The subscription (the real cost)
Every tracker needs an active plan to use its SIM. Two tiers, cheaper per month the longer you commit. German pricing:
| Term | Basic | Premium |
|---|---|---|
| 1 year | €84 (€7/mo) | €96 (€8/mo) |
| 2 years | €120 (€5/mo) | €144 (€6/mo) |
| 5 years | €300 (€5/mo) | €300 (€5/mo) |
Both tiers include live GPS, activity, sleep and vitals. Premium adds family sharing, worldwide coverage, GPS data export, and 365 days of location history instead of Basic's short window. For a single dog tracked mostly at home, Basic is enough. There is a 30-day money-back guarantee.
Real-world notes
From reviews and testing (Berlin), calibrate expectations against the marketing:
- Battery is closer to 10 days with 2-3 hours of walking a day, and 3-4 days under heavy live tracking. Still better than the DOG 4's 7-8 days, short of the "14 days" headline.

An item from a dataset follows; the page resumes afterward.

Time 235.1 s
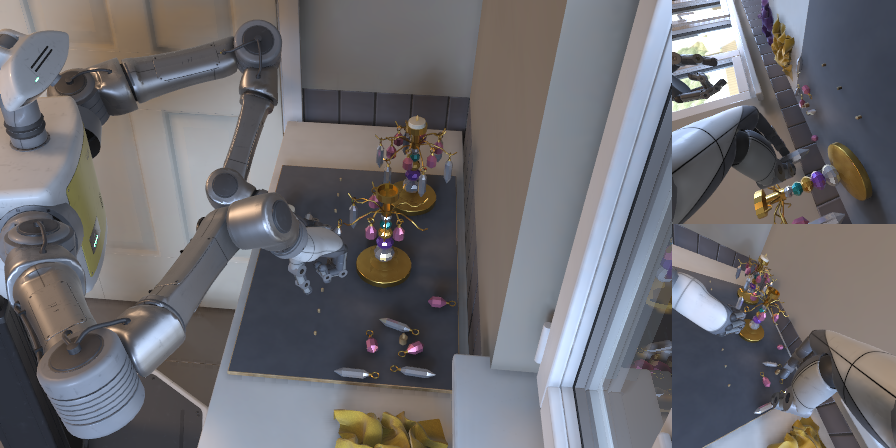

- Urban GPS drifts 25-30 m in a city, occasionally placing the dog on train tracks or in water when it is next to you. Fine for "which field is he in", less so for pinpoint recovery between buildings.
- Sync can lag and wants the phone nearby to update quickly.
- Health metrics read device movement, so a car ride counts as activity. Treat the vitals as a trend, not a medical reading.
My take
The hardware is good: light, genuinely waterproof, USB-C at last, and the brighter LED is useful on winter walks. It does the one job that matters, telling me where the dog is if he bolts, well enough. The honest framing is that it is a subscription product with a €69 entry ticket, not a €69 gadget. Over three years the plan costs more than double the device. Worth it for the peace of mind; just go in knowing the running cost.